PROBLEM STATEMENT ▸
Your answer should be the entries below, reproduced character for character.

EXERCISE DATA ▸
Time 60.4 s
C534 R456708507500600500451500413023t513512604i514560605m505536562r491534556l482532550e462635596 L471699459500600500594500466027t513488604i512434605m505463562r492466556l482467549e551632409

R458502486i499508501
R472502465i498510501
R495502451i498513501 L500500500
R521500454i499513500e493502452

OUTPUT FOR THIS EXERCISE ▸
Time 60.4 s
C534 R456708507500600500451500413023t513512604i514560605m505536562r491534556l482532550e462635596 L471699459500600500594500466027t513488604i512434605m505463562r492466556l482467549e551632409

R458502486i499508501
R472502465i498510501
R495502451i498513501 L500500500
R521500454i499513500e493502452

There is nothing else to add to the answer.